Rated: M - English - Romance/Angst - Hinamori M. & Shuuhei H. - Reviews: 175 - Updated: 04-18-09 - Published: 04-09-08 - id:4186331

Eheh. So you guys remember when I said I’d be back by December? Yeeeeeeeeeeeah...sorry! I didn’t mean to leave it so long, really!

My excuse is that real life is a bitch and also that I have no excuse. But I am hoping to get into regular updates again now! I definitely won’t leave it this long to update again, promise!

Anyway! After too many months to count, I give you chapter ten!

xXx

Orihime had been in the middle of chiding Ishida for some remark about Ichigo when her daughter fled the area. She cut herself off immediately, pushing her chair back and standing, about to go after the girl.

Momo bit her lip, watching the door Ryuu had run through slam shut behind her as Ishida placed a hand on his wife’s shoulder. She wanted to follow, but it wasn’t her place. She barely even knew the girl. She wasn’t even that close to Orihime, really.

“Don’t,” Ishida said softly.

“But—” The expression on Orihime’s face was imploring. The feeling in Momo’s chest that this wasn’t just child’s tantrum intensified.

“You can’t run after her every time she does this, Orihime.” Ishida’s voice was gentle and regretful, and Momo was struck once again at just how he had matured since the War. “Otherwise she’ll never get over it.”

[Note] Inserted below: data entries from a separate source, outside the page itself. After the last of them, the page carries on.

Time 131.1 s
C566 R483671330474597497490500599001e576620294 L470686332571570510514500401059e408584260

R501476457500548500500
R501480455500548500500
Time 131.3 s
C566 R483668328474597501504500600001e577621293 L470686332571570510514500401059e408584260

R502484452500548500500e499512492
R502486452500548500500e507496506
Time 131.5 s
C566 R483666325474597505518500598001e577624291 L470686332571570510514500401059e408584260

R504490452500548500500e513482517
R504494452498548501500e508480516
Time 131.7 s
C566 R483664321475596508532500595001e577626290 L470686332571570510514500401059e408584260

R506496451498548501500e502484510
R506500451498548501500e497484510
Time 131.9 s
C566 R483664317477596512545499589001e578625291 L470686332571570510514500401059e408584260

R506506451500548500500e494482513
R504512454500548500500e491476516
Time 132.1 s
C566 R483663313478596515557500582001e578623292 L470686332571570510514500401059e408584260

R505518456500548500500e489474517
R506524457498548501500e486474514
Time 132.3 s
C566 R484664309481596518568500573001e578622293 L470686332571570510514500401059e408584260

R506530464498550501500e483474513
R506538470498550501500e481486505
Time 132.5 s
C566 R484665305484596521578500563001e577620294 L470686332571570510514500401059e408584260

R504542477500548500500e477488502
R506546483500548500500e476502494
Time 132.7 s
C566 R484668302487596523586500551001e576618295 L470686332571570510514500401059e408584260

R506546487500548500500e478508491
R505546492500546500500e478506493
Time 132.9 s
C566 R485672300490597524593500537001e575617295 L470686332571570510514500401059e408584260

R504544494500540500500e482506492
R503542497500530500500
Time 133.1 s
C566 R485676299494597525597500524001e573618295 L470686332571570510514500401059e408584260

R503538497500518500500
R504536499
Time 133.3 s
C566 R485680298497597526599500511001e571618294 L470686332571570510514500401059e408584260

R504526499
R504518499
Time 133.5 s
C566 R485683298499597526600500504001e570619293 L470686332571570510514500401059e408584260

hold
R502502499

“She always does that,” Sora huffed, crossing his arms over his chest. The butterfly had escaped in his surprise at Ryuu’s reaction. “Every time Kioshi’s over here. She’s so stupid sometimes.” Behind the annoyed look on his face was a faintly worried glint. “...did I make her leave like that?” he asked his mother, bewildered.

Orihime shook head, giving her son a bright smile, the worry for her daughter carefully hidden. “She’s just grumpy,” she told him lightly. “You know how she gets sometimes.”

Sora grinned in response. “Yeah, I know.” His arms fell to his sides, and it was only then that he seemed to notice the absence of his butterfly. The look of horror on his face was almost comical. “K-Kioshi! The butterfly escaped!” he cried, letting go of the matter of his sister as easily as he had the butterfly.

Momo watched as Orihime’s smile dimmed, wishing she could do something. This was something that Momo was pretty sure she couldn’t blame herself for, but that didn’t mean she didn’t want to help her friend.

“Ryuu’s still jealous of Kioshi, huh?” Tatsuki broke the silence among the adults as the sounds of Kioshi entertaining Sora again interrupted the quiet of the yard.

“I don’t think jealous is the right word for it,” Ishida sighed. “It’s gone deeper than that in the past few months.” He glanced at Orihime. “I think we should take her to see someone.”

See someone? As in – a therapist? Momo blinked. But – the girl was only ten years old. Did ten-year-olds need to see therapists? Maybe that wasn’t what he had meant.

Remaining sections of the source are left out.